Shell hat die Verwaltung seiner Pensionsvermögen an Goldman Sachs Asset Management ausgelagert. Das Outsourced-Chief-Investment-Officer-Mandat (OCIO) umfasst 40 Milliarden Dollar und gehört zu den größten Deals dieser Art.
Der britische Energiekonzern übertrug Goldman Sachs die Verwaltung seiner europäischen Pensionsgelder und Vermögen eines konzerninternen Versicherers. Zusätzlich erhält der US-Vermögensverwalter einen Beratungsauftrag für die nordamerikanischen Pensionspläne von Shell.

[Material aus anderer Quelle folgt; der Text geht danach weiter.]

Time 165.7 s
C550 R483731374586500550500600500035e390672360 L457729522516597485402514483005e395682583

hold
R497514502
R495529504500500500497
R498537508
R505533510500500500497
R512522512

Shell hatte das Mandat in einem wettbewerbsintensiven Ausschreibungsverfahren vergeben. Die Vermögen sollen noch in diesem Jahr zu Goldman Sachs transferiert werden. Das Portfolio umfasst öffentliche und private Anlagen sowie Liability-Driven-Investments und Cashflow-orientierte Strategien.
Fokus auf Kerngeschäft
Die Auslagerung folgt einem Trend unter institutionellen Investoren. Immer mehr Unternehmen, Stiftungen und Pensionsfonds vergeben die Investmentverwaltung an spezialisierte Asset Manager.
„Viele Vermögensbesitzer möchten ihre Energie und Ressourcen auf ihre Kernbereiche und Wettbewerbsvorteile konzentrieren“, erklärte Tim Braude, globaler Co-Leiter für Multi-Asset-Lösungen bei Goldman Sachs Asset Management, im „Bloomberg“-Interview. „Für viele dieser Vermögensbesitzer ist das ehrlich gesagt nicht das Investieren.“
Umkämpfter OCIO-Markt
Im OCIO-Geschäft konkurrieren Goldman Sachs und Blackrock um die Marktführerschaft. Goldman Sachs konnte in den vergangenen Jahren mehrere Milliarden-Mandate gewinnen. Mit dem Shell-Deal verwaltet Goldman Sachs nun rund 450 Milliarden Dollar an ausgelagerten institutionellen Vermögen.